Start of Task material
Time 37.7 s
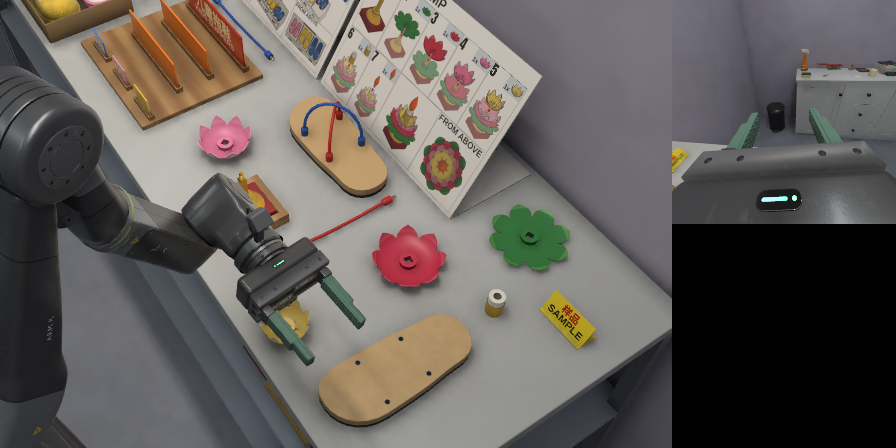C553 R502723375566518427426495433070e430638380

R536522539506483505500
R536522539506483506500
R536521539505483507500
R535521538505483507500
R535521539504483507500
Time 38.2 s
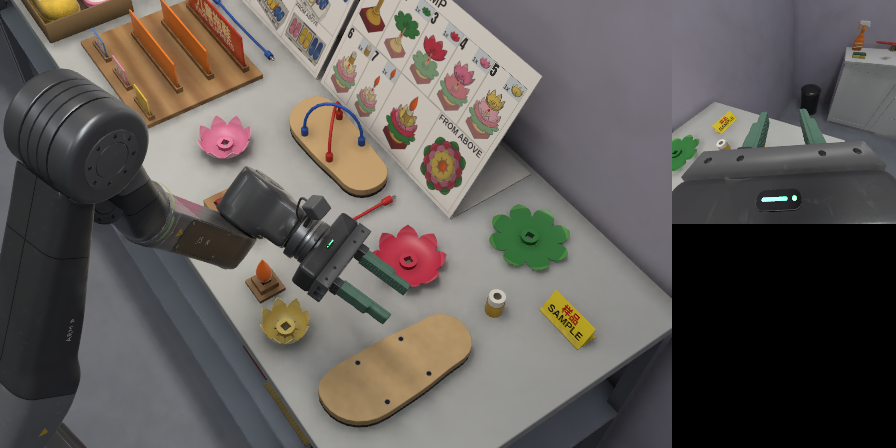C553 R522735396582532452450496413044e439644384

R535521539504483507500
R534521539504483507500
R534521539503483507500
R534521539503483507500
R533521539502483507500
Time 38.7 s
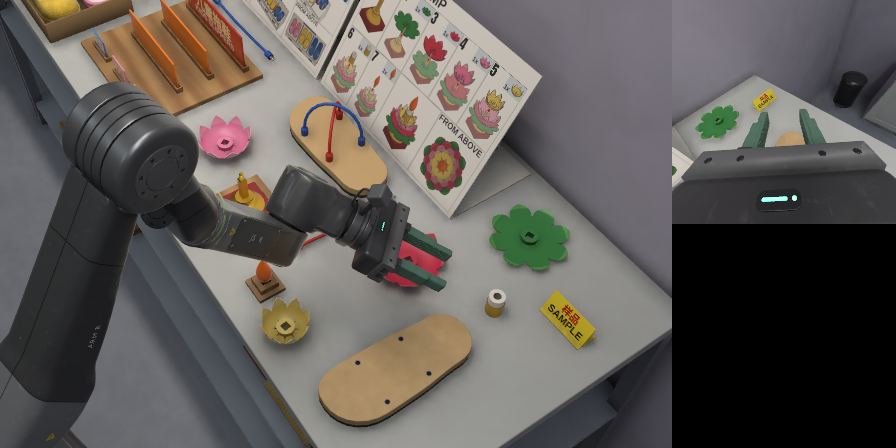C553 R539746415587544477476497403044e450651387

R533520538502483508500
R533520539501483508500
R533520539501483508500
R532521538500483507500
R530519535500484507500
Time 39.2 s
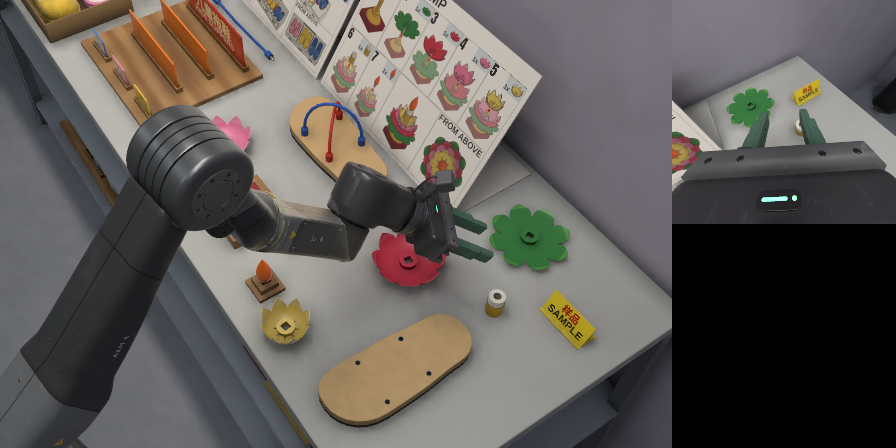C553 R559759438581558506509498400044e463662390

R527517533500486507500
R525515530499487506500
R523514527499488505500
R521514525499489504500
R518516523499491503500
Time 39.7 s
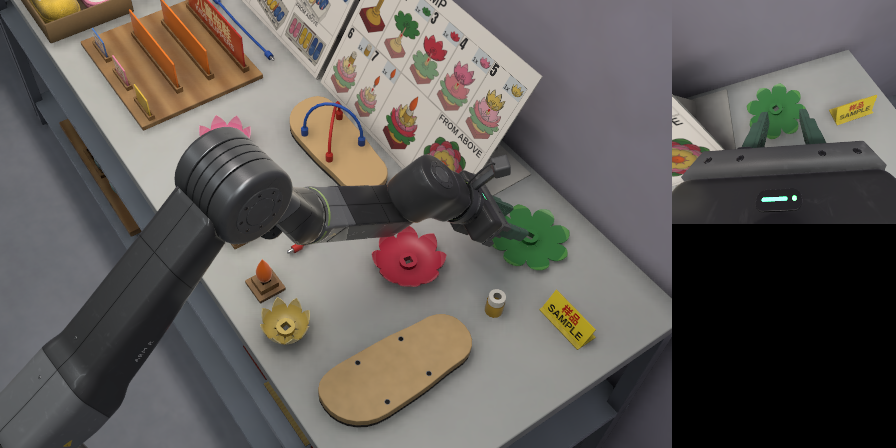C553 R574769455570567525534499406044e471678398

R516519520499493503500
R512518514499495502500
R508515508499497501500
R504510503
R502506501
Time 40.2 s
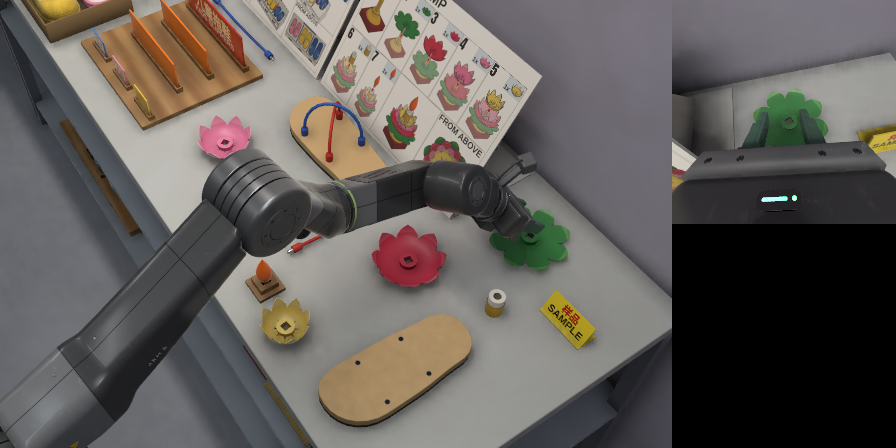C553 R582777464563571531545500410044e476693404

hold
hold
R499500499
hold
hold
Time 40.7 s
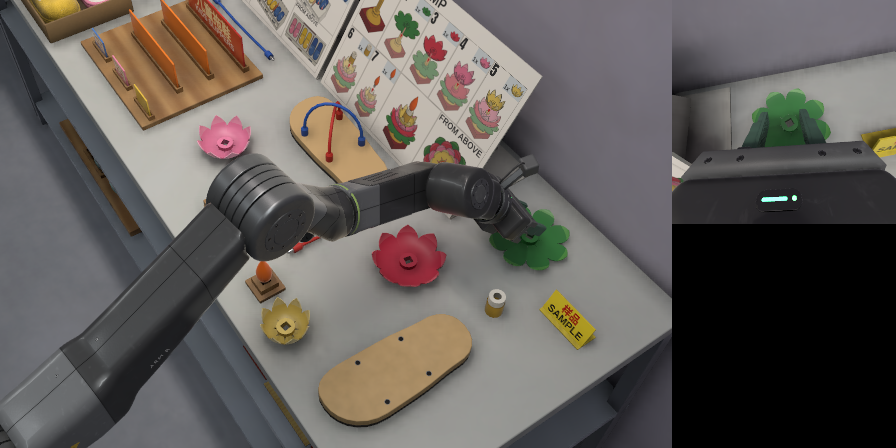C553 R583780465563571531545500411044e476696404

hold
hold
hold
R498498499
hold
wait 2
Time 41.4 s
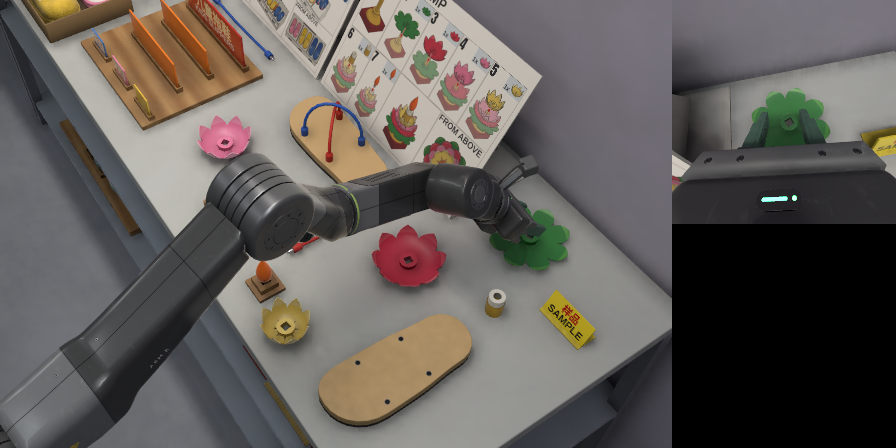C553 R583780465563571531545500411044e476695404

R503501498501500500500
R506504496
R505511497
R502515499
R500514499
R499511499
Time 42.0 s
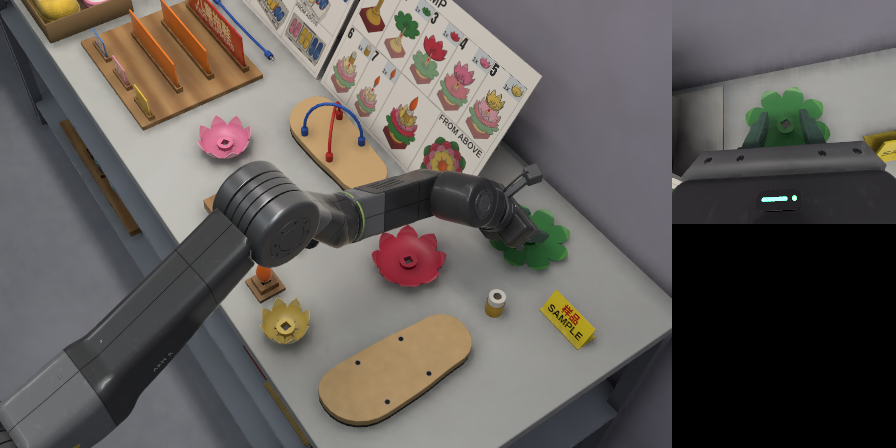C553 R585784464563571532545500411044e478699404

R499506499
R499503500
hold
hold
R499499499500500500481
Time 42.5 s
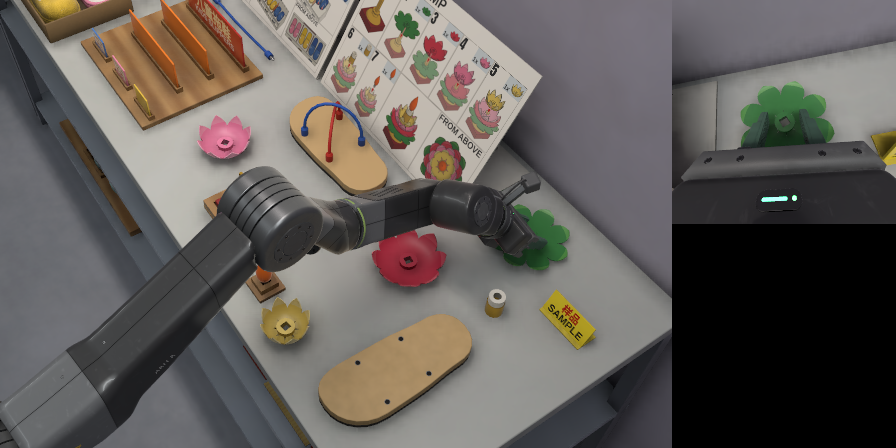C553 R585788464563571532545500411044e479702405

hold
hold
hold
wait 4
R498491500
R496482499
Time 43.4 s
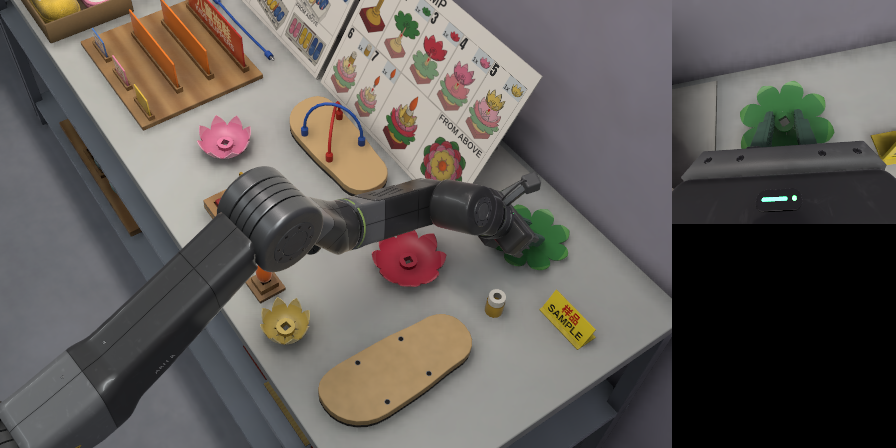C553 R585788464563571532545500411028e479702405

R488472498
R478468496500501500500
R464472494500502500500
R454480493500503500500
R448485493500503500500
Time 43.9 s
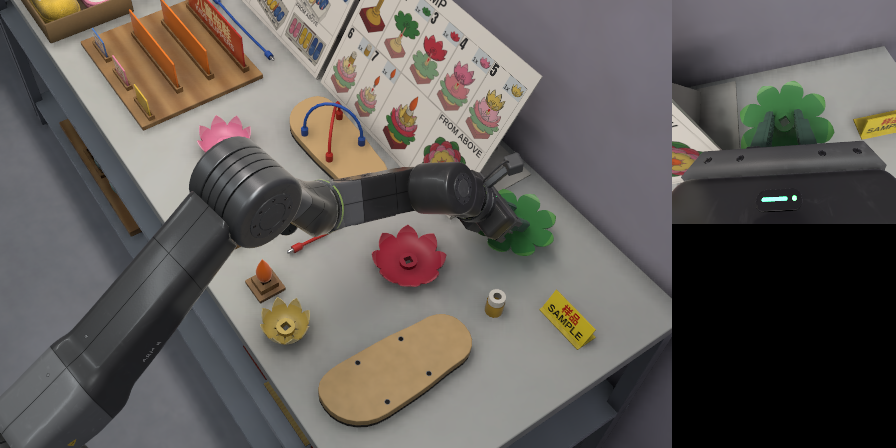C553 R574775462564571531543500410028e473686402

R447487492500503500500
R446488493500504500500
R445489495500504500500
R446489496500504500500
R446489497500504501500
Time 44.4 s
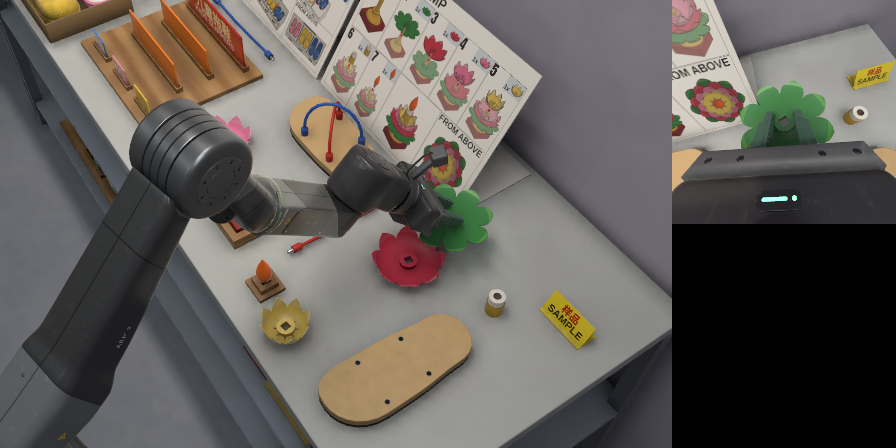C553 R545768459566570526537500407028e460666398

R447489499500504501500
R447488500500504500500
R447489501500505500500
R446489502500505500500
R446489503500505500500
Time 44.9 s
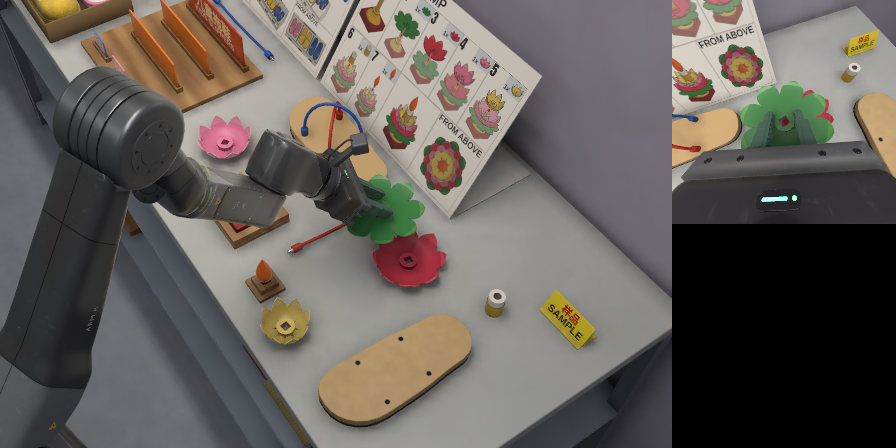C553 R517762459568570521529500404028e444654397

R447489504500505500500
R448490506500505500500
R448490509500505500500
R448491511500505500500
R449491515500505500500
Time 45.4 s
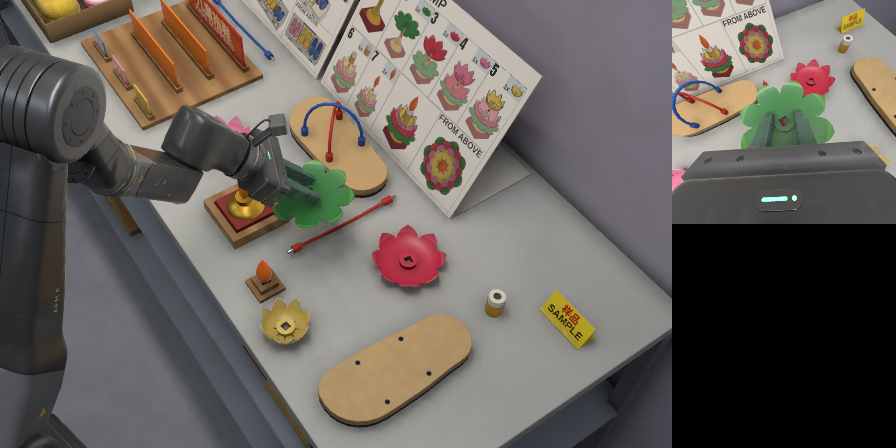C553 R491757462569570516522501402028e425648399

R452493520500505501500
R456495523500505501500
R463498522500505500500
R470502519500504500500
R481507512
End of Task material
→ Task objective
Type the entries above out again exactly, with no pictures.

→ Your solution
Time 37.7 s
C553 R502723375566518427426495433070e430638380

R536522539506483505500
R536522539506483506500
R536521539505483507500
R535521538505483507500
R535521539504483507500
Time 38.2 s
C553 R522735396582532452450496413044e439644384

R535521539504483507500
R534521539504483507500
R534521539503483507500
R534521539503483507500
R533521539502483507500
Time 38.7 s
C553 R539746415587544477476497403044e450651387

R533520538502483508500
R533520539501483508500
R533520539501483508500
R532521538500483507500
R530519535500484507500
Time 39.2 s
C553 R559759438581558506509498400044e463662390

R527517533500486507500
R525515530499487506500
R523514527499488505500
R521514525499489504500
R518516523499491503500
Time 39.7 s
C553 R574769455570567525534499406044e471678398

R516519520499493503500
R512518514499495502500
R508515508499497501500
R504510503
R502506501
Time 40.2 s
C553 R582777464563571531545500410044e476693404

hold
hold
R499500499
hold
hold
Time 40.7 s
C553 R583780465563571531545500411044e476696404

hold
hold
hold
R498498499
hold
wait 2
Time 41.4 s
C553 R583780465563571531545500411044e476695404

R503501498501500500500
R506504496
R505511497
R502515499
R500514499
R499511499
Time 42.0 s
C553 R585784464563571532545500411044e478699404

R499506499
R499503500
hold
hold
R499499499500500500481
Time 42.5 s
C553 R585788464563571532545500411044e479702405

hold
hold
hold
wait 4
R498491500
R496482499
Time 43.4 s
C553 R585788464563571532545500411028e479702405

R488472498
R478468496500501500500
R464472494500502500500
R454480493500503500500
R448485493500503500500
Time 43.9 s
C553 R574775462564571531543500410028e473686402

R447487492500503500500
R446488493500504500500
R445489495500504500500
R446489496500504500500
R446489497500504501500
Time 44.4 s
C553 R545768459566570526537500407028e460666398

R447489499500504501500
R447488500500504500500
R447489501500505500500
R446489502500505500500
R446489503500505500500
Time 44.9 s
C553 R517762459568570521529500404028e444654397

R447489504500505500500
R448490506500505500500
R448490509500505500500
R448491511500505500500
R449491515500505500500
Time 45.4 s
C553 R491757462569570516522501402028e425648399

R452493520500505501500
R456495523500505501500
R463498522500505500500
R470502519500504500500
R481507512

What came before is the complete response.